Fable 5 just showed that the ceiling can be nationality-gated in three days. And the failure modes piling up around frontier models are not the ones in my runbook:

Jurisdiction. Model access is now an export-control question, the way it has always been for advanced chips. A commercial model, launched and pulled in 72 hours, on national-security grounds. That belongs in the vendor risk register now, not in a hypothetical.
Data retention. Fable shipped with mandatory retention requirements that complicated its rollout with partners like Microsoft. In a regulated context, "where does the prompt go, and for how long" can disqualify a model no matter how good it is.
Provenance. Plenty of products shipped built on Fable during its short window. When the model vanished, so did the thing standing on top of it.

None of these are outages. None of them get fixed by reliability engineering. They are governance failures wearing an availability costume, which is exactly why they slip past teams who are good at availability.

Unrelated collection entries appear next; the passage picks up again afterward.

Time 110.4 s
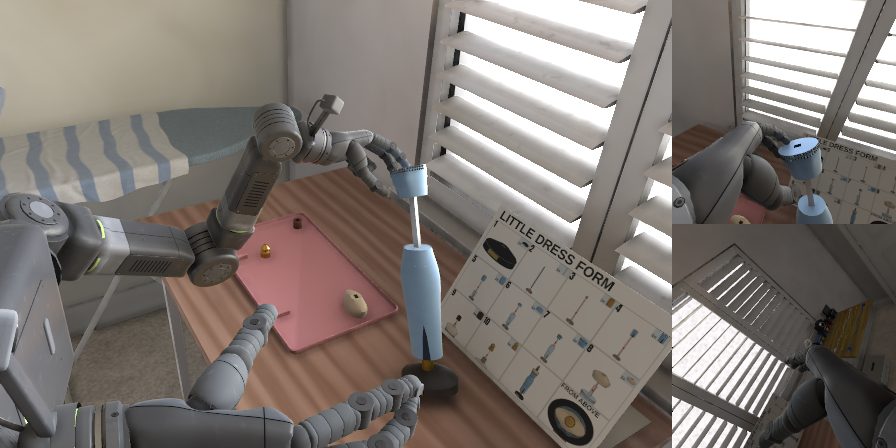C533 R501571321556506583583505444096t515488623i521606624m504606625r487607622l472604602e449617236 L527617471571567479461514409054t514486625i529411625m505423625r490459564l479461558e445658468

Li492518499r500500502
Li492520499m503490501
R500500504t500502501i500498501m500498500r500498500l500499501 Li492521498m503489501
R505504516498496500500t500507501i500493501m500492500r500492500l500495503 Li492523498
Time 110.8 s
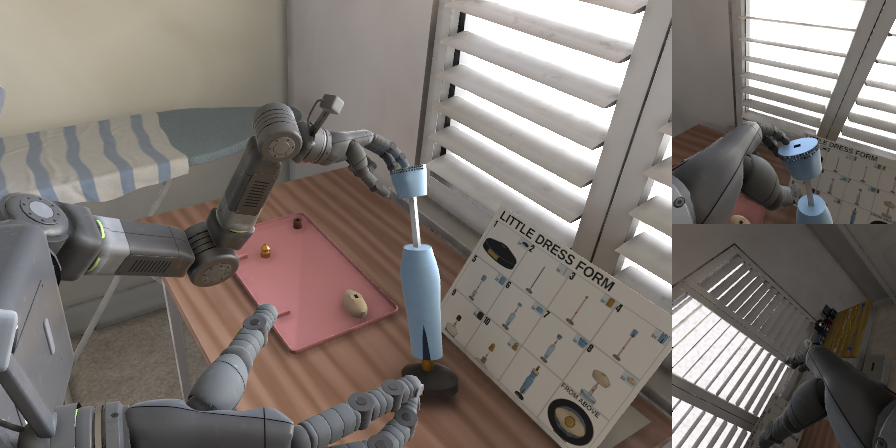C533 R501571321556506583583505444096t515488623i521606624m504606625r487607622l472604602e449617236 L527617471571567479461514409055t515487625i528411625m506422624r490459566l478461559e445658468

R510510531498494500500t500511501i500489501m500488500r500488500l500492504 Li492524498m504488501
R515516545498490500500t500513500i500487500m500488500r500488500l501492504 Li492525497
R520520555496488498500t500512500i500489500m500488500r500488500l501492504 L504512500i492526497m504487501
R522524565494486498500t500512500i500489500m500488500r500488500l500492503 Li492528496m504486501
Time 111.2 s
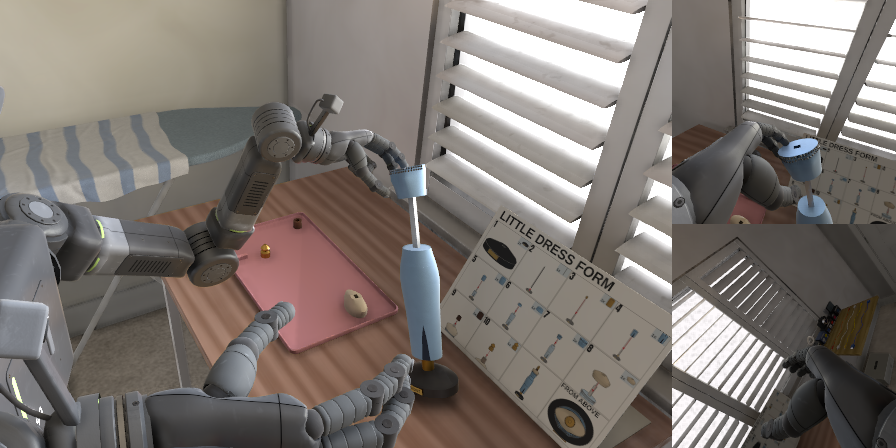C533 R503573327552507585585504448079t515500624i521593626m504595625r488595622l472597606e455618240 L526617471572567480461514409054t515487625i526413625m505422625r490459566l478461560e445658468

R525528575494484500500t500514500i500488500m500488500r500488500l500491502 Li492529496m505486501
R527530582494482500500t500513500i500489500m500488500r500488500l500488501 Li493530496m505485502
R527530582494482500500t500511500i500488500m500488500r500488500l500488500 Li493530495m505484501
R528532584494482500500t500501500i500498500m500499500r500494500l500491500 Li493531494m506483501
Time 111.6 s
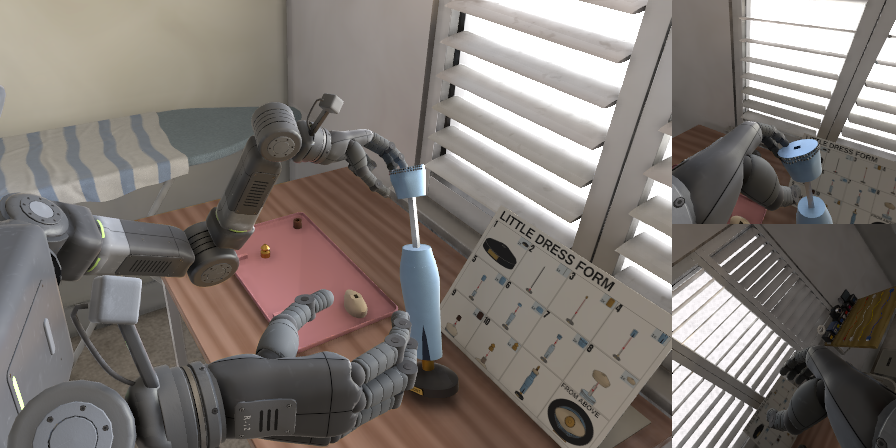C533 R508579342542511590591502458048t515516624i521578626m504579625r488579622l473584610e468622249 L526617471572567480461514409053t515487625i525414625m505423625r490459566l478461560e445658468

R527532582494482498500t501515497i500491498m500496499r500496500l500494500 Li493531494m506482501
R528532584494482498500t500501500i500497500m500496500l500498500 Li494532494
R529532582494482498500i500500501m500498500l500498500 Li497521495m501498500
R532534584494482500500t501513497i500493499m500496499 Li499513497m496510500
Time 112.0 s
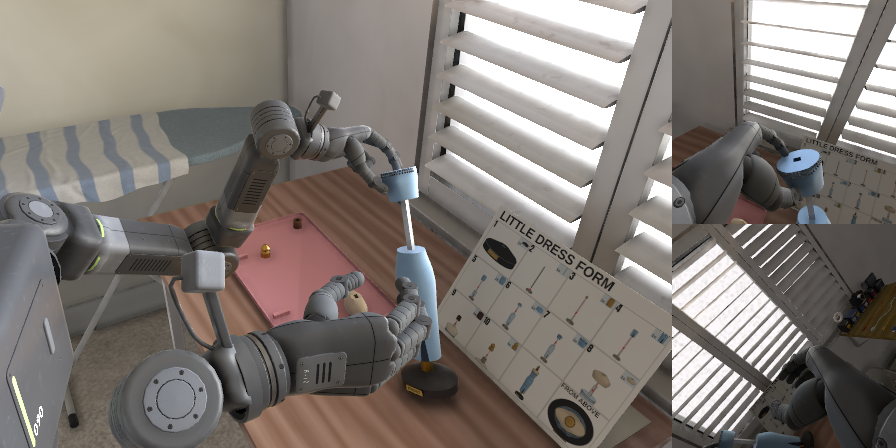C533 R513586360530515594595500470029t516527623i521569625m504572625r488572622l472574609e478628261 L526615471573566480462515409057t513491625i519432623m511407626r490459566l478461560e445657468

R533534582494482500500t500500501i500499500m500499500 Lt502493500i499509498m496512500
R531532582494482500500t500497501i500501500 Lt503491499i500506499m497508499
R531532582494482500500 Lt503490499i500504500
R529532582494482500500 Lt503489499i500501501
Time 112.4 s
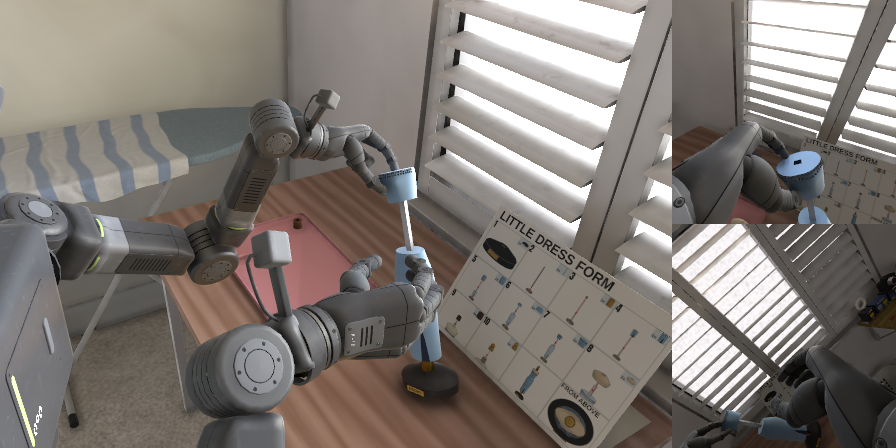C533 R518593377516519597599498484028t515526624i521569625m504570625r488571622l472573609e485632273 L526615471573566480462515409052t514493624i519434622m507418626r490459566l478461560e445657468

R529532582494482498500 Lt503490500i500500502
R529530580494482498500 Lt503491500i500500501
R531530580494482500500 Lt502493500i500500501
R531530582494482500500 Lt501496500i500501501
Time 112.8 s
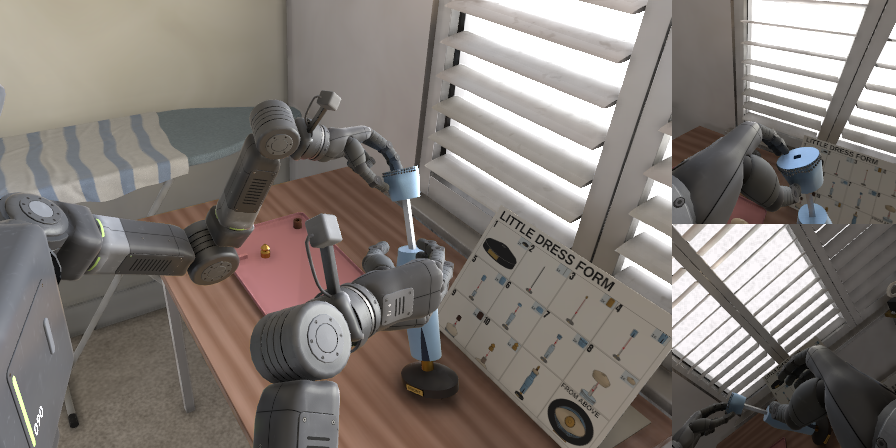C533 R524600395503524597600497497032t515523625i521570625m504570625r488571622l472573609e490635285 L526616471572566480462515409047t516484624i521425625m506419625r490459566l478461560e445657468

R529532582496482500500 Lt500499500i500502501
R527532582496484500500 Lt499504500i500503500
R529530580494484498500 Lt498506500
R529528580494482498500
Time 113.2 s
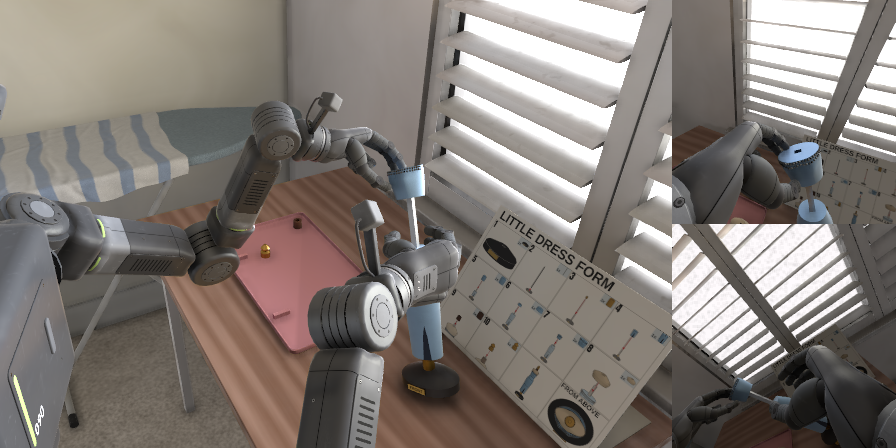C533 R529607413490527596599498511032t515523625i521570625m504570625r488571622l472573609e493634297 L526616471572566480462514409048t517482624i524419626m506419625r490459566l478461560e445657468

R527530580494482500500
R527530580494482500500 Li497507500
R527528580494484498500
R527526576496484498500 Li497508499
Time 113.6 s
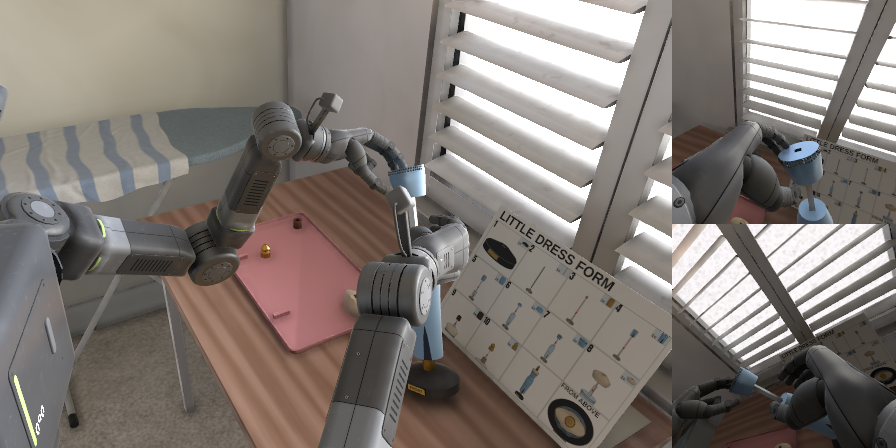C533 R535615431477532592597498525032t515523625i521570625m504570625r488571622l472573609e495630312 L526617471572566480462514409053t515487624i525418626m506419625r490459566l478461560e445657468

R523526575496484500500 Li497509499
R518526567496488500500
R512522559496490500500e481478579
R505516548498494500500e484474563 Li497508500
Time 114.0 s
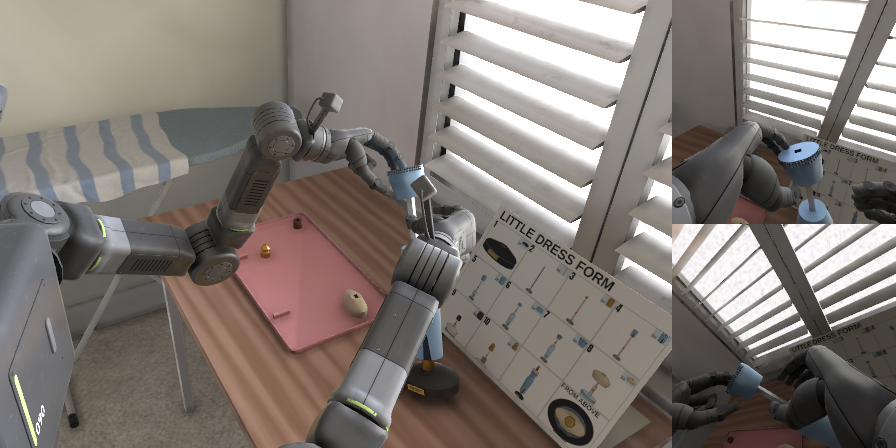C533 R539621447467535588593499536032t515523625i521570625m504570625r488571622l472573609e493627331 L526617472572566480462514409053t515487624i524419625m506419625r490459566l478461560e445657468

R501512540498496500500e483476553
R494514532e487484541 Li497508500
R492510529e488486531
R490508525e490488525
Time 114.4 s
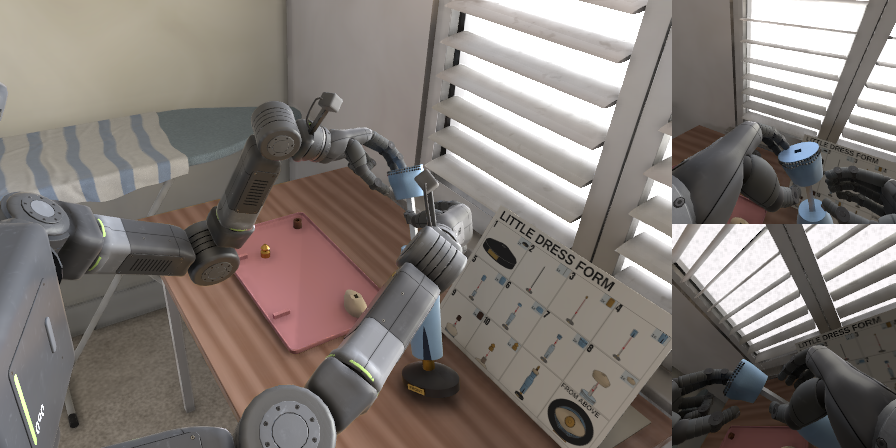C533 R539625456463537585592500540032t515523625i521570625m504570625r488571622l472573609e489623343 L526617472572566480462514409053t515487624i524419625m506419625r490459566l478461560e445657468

What I'm taking back to the next game day

Treat your top model like a dependency that can be disabled, not just slowed:

Abstract the model, not just the call. If your code knows that Fable runs always-on adaptive thinking and has its own Messages API shape, you've welded yourself to one model's quirks. Route through an internal canonical interface so swapping the model underneath is a config change, not a rewrite. Same lesson as not hardcoding a single AZ, one layer up the stack.
Keep a real fallback chain, not a fantasy one. Fable to Opus 4.8 to Sonnet 4.6, each tier tested under load before you need it, not the morning you need it. Anthropic's own guidance when the music stopped was to fall back to Opus. The teams that had that wired ate a quality dip. The teams that hardcoded Fable ate an incident. I have watched the difference between a tested failover and an aspirational one play out at 2 a.m., and it is not subtle.
Build to a capability floor, not a ceiling. Design the workflow so your worst acceptable model still clears the bar, and treat anything above that as upside you're allowed to lose. If the system only works with the best model on earth, you don't have a system. You have a bet on one vendor's one SKU staying legal.
Put "model unavailable for non-technical reasons" in the continuity plan. Not the DR plan for the data center. The plan for the day the model is perfectly healthy and you still can't touch it. That is a tabletop exercise I'm finally going to run.

The cloud taught us that machines fail, so we engineered for machines failing. We got good at it. Fable 5 taught us that permission can fail, instantly, globally, with no ETA and no replica to fail over to. That is the variable to design around now.

Opus 4.8 is excellent and it's still here. Build on the model that's still here, and assume the one you love most can be taken away by someone you've never met.